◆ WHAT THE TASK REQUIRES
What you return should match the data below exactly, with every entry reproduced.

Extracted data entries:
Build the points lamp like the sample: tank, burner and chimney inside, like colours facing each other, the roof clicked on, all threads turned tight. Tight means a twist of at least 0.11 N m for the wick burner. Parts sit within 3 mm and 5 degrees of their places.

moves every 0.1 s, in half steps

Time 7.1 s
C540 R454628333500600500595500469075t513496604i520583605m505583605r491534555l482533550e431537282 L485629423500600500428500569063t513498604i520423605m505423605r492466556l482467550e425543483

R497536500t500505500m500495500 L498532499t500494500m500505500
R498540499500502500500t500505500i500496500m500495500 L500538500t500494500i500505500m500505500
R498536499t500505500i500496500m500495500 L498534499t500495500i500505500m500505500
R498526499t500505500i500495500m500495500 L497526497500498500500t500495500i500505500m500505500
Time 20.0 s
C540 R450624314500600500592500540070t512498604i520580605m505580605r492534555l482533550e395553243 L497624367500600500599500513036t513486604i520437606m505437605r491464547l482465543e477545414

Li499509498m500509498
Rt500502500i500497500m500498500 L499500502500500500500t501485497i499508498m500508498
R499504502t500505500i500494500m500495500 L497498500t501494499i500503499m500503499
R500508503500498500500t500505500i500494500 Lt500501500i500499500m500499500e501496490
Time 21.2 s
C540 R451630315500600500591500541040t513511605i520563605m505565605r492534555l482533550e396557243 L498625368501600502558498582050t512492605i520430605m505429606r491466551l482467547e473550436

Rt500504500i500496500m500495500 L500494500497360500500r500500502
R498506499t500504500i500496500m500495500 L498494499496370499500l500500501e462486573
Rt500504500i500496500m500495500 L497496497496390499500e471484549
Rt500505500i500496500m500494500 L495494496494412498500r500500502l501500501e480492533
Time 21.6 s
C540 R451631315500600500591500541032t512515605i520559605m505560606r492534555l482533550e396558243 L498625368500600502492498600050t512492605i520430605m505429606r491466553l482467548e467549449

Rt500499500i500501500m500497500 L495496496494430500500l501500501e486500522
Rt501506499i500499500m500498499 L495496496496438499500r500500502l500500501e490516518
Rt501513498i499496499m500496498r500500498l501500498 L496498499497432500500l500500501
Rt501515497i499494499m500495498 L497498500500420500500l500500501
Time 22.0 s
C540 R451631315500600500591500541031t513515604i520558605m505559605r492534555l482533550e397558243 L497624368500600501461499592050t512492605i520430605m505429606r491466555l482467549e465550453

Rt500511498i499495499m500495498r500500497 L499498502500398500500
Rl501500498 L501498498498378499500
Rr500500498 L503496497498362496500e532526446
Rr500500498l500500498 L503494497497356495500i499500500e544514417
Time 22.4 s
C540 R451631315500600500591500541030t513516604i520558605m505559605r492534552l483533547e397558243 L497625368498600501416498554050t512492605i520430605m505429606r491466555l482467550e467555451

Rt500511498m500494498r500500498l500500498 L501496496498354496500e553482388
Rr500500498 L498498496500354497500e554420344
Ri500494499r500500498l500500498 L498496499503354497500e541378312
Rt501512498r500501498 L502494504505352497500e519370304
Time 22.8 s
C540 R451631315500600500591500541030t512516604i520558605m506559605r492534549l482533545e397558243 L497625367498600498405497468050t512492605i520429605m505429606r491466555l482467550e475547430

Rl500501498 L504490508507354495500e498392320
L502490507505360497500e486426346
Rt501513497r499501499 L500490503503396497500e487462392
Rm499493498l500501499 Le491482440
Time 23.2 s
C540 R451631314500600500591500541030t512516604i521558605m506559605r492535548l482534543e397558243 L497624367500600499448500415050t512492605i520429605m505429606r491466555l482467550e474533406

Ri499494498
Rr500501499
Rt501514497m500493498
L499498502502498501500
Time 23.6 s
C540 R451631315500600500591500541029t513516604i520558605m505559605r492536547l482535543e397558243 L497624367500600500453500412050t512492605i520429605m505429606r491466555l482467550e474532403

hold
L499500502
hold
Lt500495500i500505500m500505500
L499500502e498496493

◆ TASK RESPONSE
Build the points lamp like the sample: tank, burner and chimney inside, like colours facing each other, the roof clicked on, all threads turned tight. Tight means a twist of at least 0.11 N m for the wick burner. Parts sit within 3 mm and 5 degrees of their places.

moves every 0.1 s, in half steps

Time 7.1 s
C540 R454628333500600500595500469075t513496604i520583605m505583605r491534555l482533550e431537282 L485629423500600500428500569063t513498604i520423605m505423605r492466556l482467550e425543483

R497536500t500505500m500495500 L498532499t500494500m500505500
R498540499500502500500t500505500i500496500m500495500 L500538500t500494500i500505500m500505500
R498536499t500505500i500496500m500495500 L498534499t500495500i500505500m500505500
R498526499t500505500i500495500m500495500 L497526497500498500500t500495500i500505500m500505500
Time 20.0 s
C540 R450624314500600500592500540070t512498604i520580605m505580605r492534555l482533550e395553243 L497624367500600500599500513036t513486604i520437606m505437605r491464547l482465543e477545414

Li499509498m500509498
Rt500502500i500497500m500498500 L499500502500500500500t501485497i499508498m500508498
R499504502t500505500i500494500m500495500 L497498500t501494499i500503499m500503499
R500508503500498500500t500505500i500494500 Lt500501500i500499500m500499500e501496490
Time 21.2 s
C540 R451630315500600500591500541040t513511605i520563605m505565605r492534555l482533550e396557243 L498625368501600502558498582050t512492605i520430605m505429606r491466551l482467547e473550436

Rt500504500i500496500m500495500 L500494500497360500500r500500502
R498506499t500504500i500496500m500495500 L498494499496370499500l500500501e462486573
Rt500504500i500496500m500495500 L497496497496390499500e471484549
Rt500505500i500496500m500494500 L495494496494412498500r500500502l501500501e480492533
Time 21.6 s
C540 R451631315500600500591500541032t512515605i520559605m505560606r492534555l482533550e396558243 L498625368500600502492498600050t512492605i520430605m505429606r491466553l482467548e467549449

Rt500499500i500501500m500497500 L495496496494430500500l501500501e486500522
Rt501506499i500499500m500498499 L495496496496438499500r500500502l500500501e490516518
Rt501513498i499496499m500496498r500500498l501500498 L496498499497432500500l500500501
Rt501515497i499494499m500495498 L497498500500420500500l500500501
Time 22.0 s
C540 R451631315500600500591500541031t513515604i520558605m505559605r492534555l482533550e397558243 L497624368500600501461499592050t512492605i520430605m505429606r491466555l482467549e465550453

Rt500511498i499495499m500495498r500500497 L499498502500398500500
Rl501500498 L501498498498378499500
Rr500500498 L503496497498362496500e532526446
Rr500500498l500500498 L503494497497356495500i499500500e544514417
Time 22.4 s
C540 R451631315500600500591500541030t513516604i520558605m505559605r492534552l483533547e397558243 L497625368498600501416498554050t512492605i520430605m505429606r491466555l482467550e467555451

Rt500511498m500494498r500500498l500500498 L501496496498354496500e553482388
Rr500500498 L498498496500354497500e554420344
Ri500494499r500500498l500500498 L498496499503354497500e541378312
Rt501512498r500501498 L502494504505352497500e519370304
Time 22.8 s
C540 R451631315500600500591500541030t512516604i520558605m506559605r492534549l482533545e397558243 L497625367498600498405497468050t512492605i520429605m505429606r491466555l482467550e475547430

Rl500501498 L504490508507354495500e498392320
L502490507505360497500e486426346
Rt501513497r499501499 L500490503503396497500e487462392
Rm499493498l500501499 Le491482440
Time 23.2 s
C540 R451631314500600500591500541030t512516604i521558605m506559605r492535548l482534543e397558243 L497624367500600499448500415050t512492605i520429605m505429606r491466555l482467550e474533406

Ri499494498
Rr500501499
Rt501514497m500493498
L499498502502498501500
Time 23.6 s
C540 R451631315500600500591500541029t513516604i520558605m505559605r492536547l482535543e397558243 L497624367500600500453500412050t512492605i520429605m505429606r491466555l482467550e474532403

hold
L499500502
hold
Lt500495500i500505500m500505500
L499500502e498496493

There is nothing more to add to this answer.